Somebody rapes us, those energies are taken. We have sex with somebody, we give those energies to that person. We have sex with another person, we give those energies to that person. Pretty soon, we're adults standing here, and we've given out all our energies without reclaiming any of our energies or not knowing that, unknowing what's going on, and pretty soon, we have all our energies out here in the world, spread all over the place, and they're bouncing around trying to come back inside of us, which is helping to push us down when we're trying to come back up, but we don't know how to bring those energies back inside of us, and in the meantime, our hearts are drinking and we're depressed because we don't have that inside of us anymore. How do we do that?

I prayed to the creator, "How do we do that? How do we reclaim our energies?"

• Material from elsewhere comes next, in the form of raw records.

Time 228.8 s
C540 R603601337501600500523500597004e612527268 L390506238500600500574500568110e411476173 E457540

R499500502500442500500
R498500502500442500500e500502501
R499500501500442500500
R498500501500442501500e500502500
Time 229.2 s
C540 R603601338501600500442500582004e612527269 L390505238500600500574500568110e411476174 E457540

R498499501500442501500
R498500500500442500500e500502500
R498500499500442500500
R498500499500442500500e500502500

It was through the water because we are water. Every single one of us starts as a drop of water. We are water, and so to reclaim those energies, in order to heal Mother Earth, we have to heal ourselves, and in order to heal ourselves, we have to heal Mother Earth. The women can do that because, as mothers, we're the ones that are the nurturers. When a baby is crying, when our husband is crying, when a nephew or sibling is hurt, we're the ones, the mothers. The women are the ones that go over and love and cuddle and hug them, and we internalize all of that, and then when we internalize all of that, when it comes to our womb times, we, as women, we are the only ones that have that gift inside of us, that we internalize all of those traumas. We're like the trees. The trees suck in all of the poisoned air, and they cycle that through their body, and then they give us fresh air to breathe [inaudible 00:05:42].

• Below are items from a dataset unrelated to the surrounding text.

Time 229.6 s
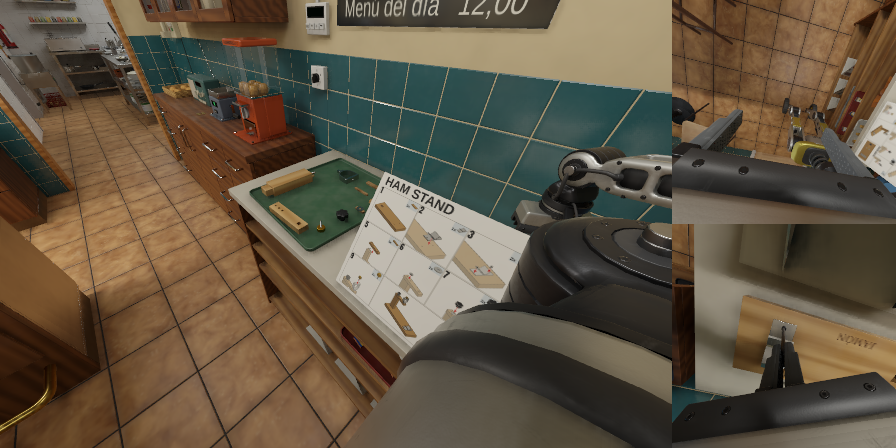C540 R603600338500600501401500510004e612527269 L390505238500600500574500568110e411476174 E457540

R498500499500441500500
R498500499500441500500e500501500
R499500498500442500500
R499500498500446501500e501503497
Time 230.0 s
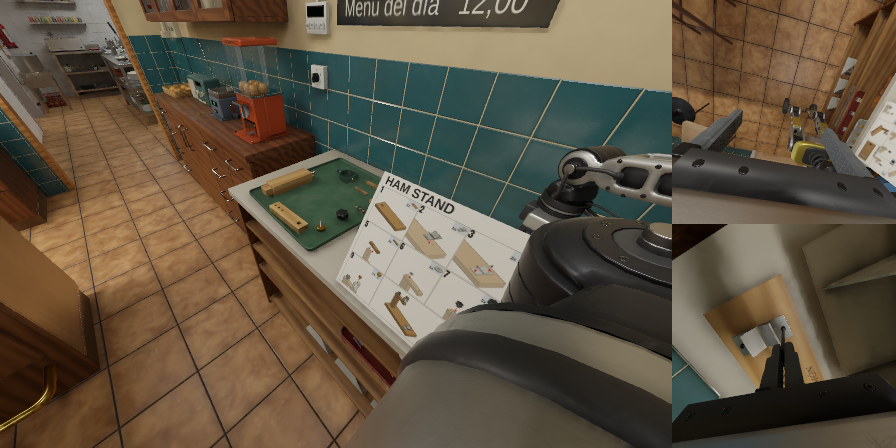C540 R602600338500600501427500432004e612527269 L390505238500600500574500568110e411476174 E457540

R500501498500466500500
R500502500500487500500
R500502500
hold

The women are just like that with the water and the traumas. We give somebody a hug and we take those traumas inside of us, and then when we have our moons, when we have our menstrual cycles, which have also been turned into something that's horrific ... They tell us women we're to be ashamed of them. You need to go to a room and be by yourself, and they make all these bad things out of having this when it's actually one of the most beautiful things in the world as a woman to have a menstrual cycle, because our teachings, our original teachings, which have been lost, is that when we are on our moon cycles, they fear us, and the reason that they fear us is because all of those traumas that we have taken in over the month are now distributing back into Mother Earth.

Our responsibilities as women was when we were on our moon times, we would go to the swamps and we would sit in the swamps, and that's where we would have our menstrual cycles. That's where we would have our moons, and our sisters and our grandmothers would come in and they would honor us, and they would pamper us and take care of us because we were going through that shedding process. All of those traumas that we carried, we were now shedding, and we were giving that to the swamp. We were giving that back to Mother Earth. By giving that back to Mother Earth, that was teaching Mother Earth our traumas and our sicknesses and that's how she was reading us. That's how she gets her information from us because we were sitting in the swamps and we were telling her about the cancers, about the sicknesses that we're all going through. That's how she knows.

The plants aren't going to know what they need to do for us if we're not telling them. When we were on our moons, that's when all of that would happen, and that's where all of our medicines come from is the swamp. That's that beautiful circle of life. When you give to her those traumas, we give her those traumas that we have, and she cycles it and gives us life, gives us medicines to heal those.

When I realized the beauty of being a woman and how blessed I really was, after being traumatized for so many years and now, to me, that's the most beautiful thing in the world, and it's really simple, and it's just really, really simple. It's not going to take us nine years of college to get there. We just have to teach each other how to re-love each other and love ourselves and love where we came from. It's just as simple as that."